Correlation between prognosis of anaplastic lymphoma and ALK

Many scholars believe that the prognosis of patients with ALCL is related to whether or not the chromosome is translocated. In aggressive NHL in children and young patients, ALK-positive systemic ALCL is most likely to be cured, and the prognosis is superior to any other form of peripheral T-cell lymphoma. The difference in prognosis between ALK-positive and ALK-negative ALCL was first reported by Shiota et al. They noted that the 5-year survival rate of ALK-positive cases (79.8%) was much better than that of ALK-negative cases (32.9%), P < 0.01.

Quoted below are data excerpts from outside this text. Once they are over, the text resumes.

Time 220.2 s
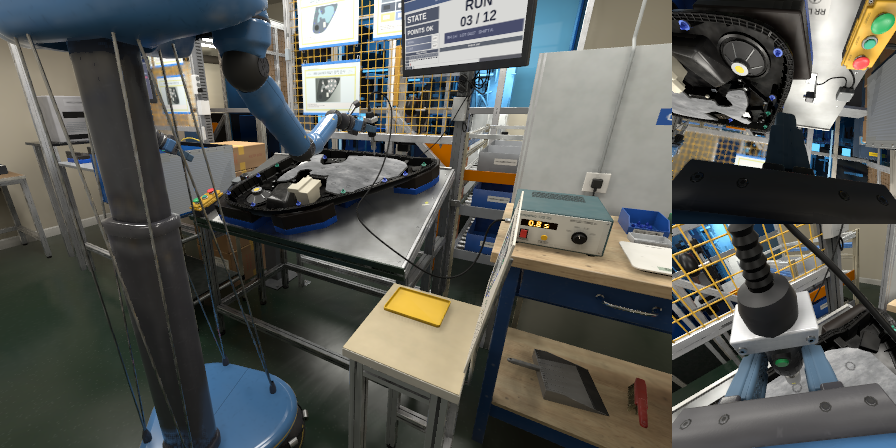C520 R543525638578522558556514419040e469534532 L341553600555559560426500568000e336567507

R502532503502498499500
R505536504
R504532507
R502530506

Brunangelo Falini et al. performed prognostic statistics on 78 patients with ALCL (ALK positive 53, ALK negative 25). 77.3% of ALK positive cases achieved complete remission, 15.0% achieved partial remission, and the remission rate reached 92.3%, while 4 cases (7.7 %) tolerant to chemotherapy; 56.0% of ALK-negative cases achieved complete remission, 28.0% achieved partial remission, remission rate reached 84.0%, and 4 (16.0%) were resistant to chemotherapy; median survival of all cases For 2.1 years (0.07-13.17 years), the overall survival rate of ALK positive cases (71.0% ± 6.0%) was much better than ALK negative cases (15.0% ± 11.0%), P < 0.0007.

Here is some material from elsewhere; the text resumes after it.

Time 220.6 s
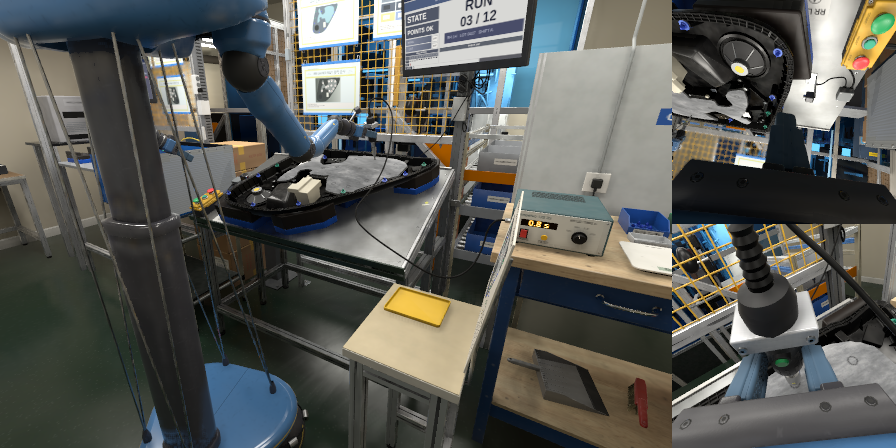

The 10-year disease-free survival rate of ALK-positive cases (82.0%±6.0%) was also much better than ALK-negative cases (28.0%±14.0%), P<0.0001. Randy D and other studies also showed that the 5-year survival rate of ALK-positive ALCL cases (93.0%) was much better than ALK-negative ALCL cases (37.0%), P <0.00001. Numerous studies have shown that the prognosis of ALCL cases with ALK fusion gene is significantly better than that of negative cases, but the exact mechanism is unclear. Brunangelo Falini and other studies show that ALK-positive cases are significantly less resistant to chemotherapy (7.7%) than ALK-negative cases (16.0). At the same time, ALK-positive cases have significantly better chemotherapy than ALK-negative cases. Although the exact mechanism is unclear, one thing is certain. The prognosis of ALK-positive ALCL is significantly better than ALK-negative cases, so for clinical diagnosis. It is necessary to detect the presence or absence of the ALK fusion gene in ALCL. At present, chromosomal translocation and expression of ALK have been designated by WHO as one of the clinical diagnostic indicators of ALCL.